WASHINGTON - The industry's largest trade group is weighing whether to challenge a revamping of the National Credit Union Administration's performance rating system.
The agency said Dec. 21 that it plans to let examiners grade credit unions according to how well they serve their members - a step the Credit Union National Association has rejected in the past.
"It's questionable as to whether these are safety and soundness issues," said William F. Hampel Jr., chief economist for the Madison, Wis., trade group.
The revisions, which also include a rejiggering of examination ratios, will be enforced once NCUA moves to its automated examination program in July.
Under NCUA's revised rating system, examiners will grade service to members by how well management promotes and generates loan demand, how deeply the institution has penetrated its potential membership, and how competitive its rates are.
Also, credit unions must perform cost/benefit analyses on their services to ensure the bulk of the membership isn't subsidizing services used only by a few.
In 1992, after some debate, CUNA decided that the regulatory agency had no business dictating what qualified as good service.

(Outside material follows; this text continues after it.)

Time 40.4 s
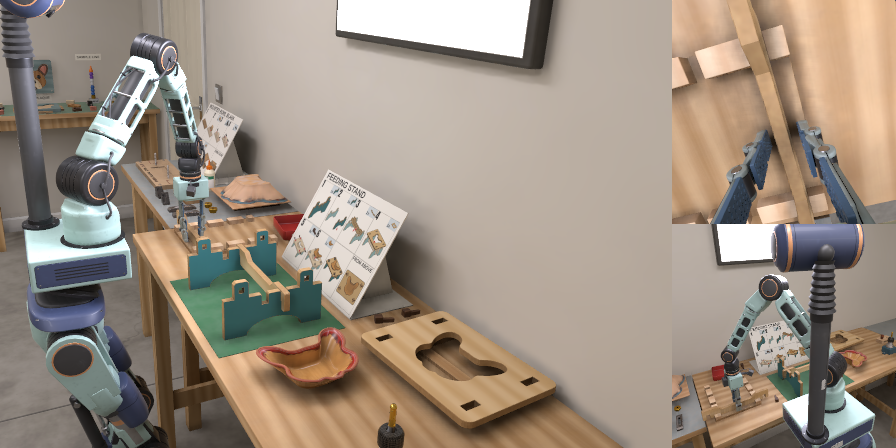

The trade group also said service should not be a factor in safety-and-soundness reviews.
This Thursday and Friday, CUNA officials will review the changes and how to respond to them.

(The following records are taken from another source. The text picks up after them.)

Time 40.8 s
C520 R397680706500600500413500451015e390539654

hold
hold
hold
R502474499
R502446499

Besides adding a whole new area of concern for credit unions, the changes give examiners more flexibility in assigning grades.
Examiners can now increase or decrease any rating as much as they deem necessary; previously, they could only alter ratings by one notch.
This expanded power fits in with NCUA Chairman Norman D'Amours' proclaimed goal of encouraging credit unions to take on more lending risk. But the wider latitude could be bad news for credit unions, Mr. Hampel said.
"It allows examiners to use bad judgment" in downgrading credit unions, he said.
NCUA evaluates institutions according to a rating system known as Camel, which stands for capital adequacy, asset quality, management, earnings, and asset-liability management (formerly liquidity). It rates credit unions on a 5-point scale, with 1 being the highest grade.
Examiners also will be working with a different set of key ratios. There are now five key ratios, down from seven in 1991 and 11 in 1987.
The key ratios are: capital-to-assets, net capital-to-assets, delinquent loans-to-loans, net chargeoffs-to-average loans, and return on average assets.
Because there are fewer key ratios, the 29 supporting ratios - including 12 new ones - could become more important than in the past, Mr. Hampel said.
The new Camel system could make it harder for credit unions with underwater collateralized mortgage obligations to get 1, 2, or 3 ratings than in the past, according to Pat Keefe, spokesman for the National Association of Federal Credit Unions.
The new system integrates the agency's mark-to-market accounting rule so that capital-asset ratios must take into account unrealized losses on investments.
"This might be felt at some of the larger credit unions," Mr. Keefe said.
The new Camel rating system also reduces the importance of the net operating expenses-to-average assets ratio, categorizing it as a supporting ratio, not a key ratio.
This means that credit unions will be less likely to earn points for low operating expense ratios, Mr. Keefe said.